Behind the wheel, the simplistic Toyota Prius dashboard was strangely intimidating. “Just press
the button,” he said, pointing to the round ignition switch on the dash.

Then, noticing my confused look, he instructed me move the tiny stick-shift over and down into
the “D” position. After carefully checking both mirrors and a quick glance left, I prepared to
pull away. “Did you shoulder check?” he asked. “I thought I did,” came my embarrassed reply.
The test hadn’t started yet and already I was starting to perspire. We pulled away and headed to
Woodgrove Centre, for a warmup parking exercise. After watching me confidently merge into
busy traffic on the Parkway, he gave his assessment: “Watch the gaps in traffic, not the cars,” he
told me.

That threw me for a loop. I’d been merging into traffic since I age 19, and considered myself an
expert. At Woodgrove, I dutifully parked in a pull-through spot, so I could pull away safely
later. When I did go, I remembered to do a 360-check. If, like me, you learned to drive in the
Pleistocene era, you can be excused for wondering what this is.

By now Wallace had given me a crash course: Left, left mirror, ahead, rear-view mirror, right,
then right mirror and eyes back on the road.

Simple, huh? I had mentally digested this while maneuvering through mid-day highway traffic,
and now, I was trying to file this away and make it part of my almost 40 years of driving
experience. It was consuming a lot of CPU power in my shrinking, though not-yet senior brain.
Pulling away, I concentrated hard on the all-important check. “You didn’t signal,” came the
voice from the back seat. Daily News photographer Aaron Hinks was there to record the ordeal.
The test hadn’t officially started and already my stress level was rising. We headed to the ICBC
test centre, where Wallace had me do a three-point turn to back into the stall and start the test.
While backing in I made my first huge error. With my left hand on the wheel and my eyes
behind me, I forgot my 360.

“It’s a testable situation where you’re already stressed,” Wallace said afterward. “The worst
you’ll ever drive is when you’re stressed.”

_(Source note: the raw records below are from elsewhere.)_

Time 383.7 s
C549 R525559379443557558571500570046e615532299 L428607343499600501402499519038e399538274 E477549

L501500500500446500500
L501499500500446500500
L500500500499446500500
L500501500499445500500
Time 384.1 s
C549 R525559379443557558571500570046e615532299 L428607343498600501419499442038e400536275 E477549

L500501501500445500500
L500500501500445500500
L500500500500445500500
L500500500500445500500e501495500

Later, some residential driving in Parkwood involved me stopping at a T-intersection. By now I
knew to shoulder check right, when rounding a corner on a right-hand turn. This wasn’t taught
when I learned to drive. Now it’s a test requirement, in case a cyclist blows past, between your
vehicle and the curb. The idea was completely new to me, and it was all I was thinking hard
about when I came to a stop past the stop line. “You blew it,” came the voice in the back seat.
I knew Hinks was right. Later, he said he found the exam stressful, just as an observer in the
back seat. I made a number of other errors, some small – in my mind – and others more serious.
A new driver fails the test after three minor errors, or any error so serious it terrifies the
instructor. A senior being retested gets five points against him for every error, and is failed if
they reach 60 points.

Either way you count it, I’d failed, despite my confidence at the start. “You’re well above an
average driver,” Wallace said. “My point is unless you prepare for this, there’s a very strong
likelihood you’re going to fail the test.” For him, it illustrates how mandatory testing at age 80 is arbitrary and discriminatory. He said given the changing requirements put upon drivers, and
since drivers can naturally develop bad habits, a better system would be to re-test people
periodically – say, every 15 years from age 30 or 35 onward. It’s given me a new respect for any
senior able to successfully make it through an age-required retest.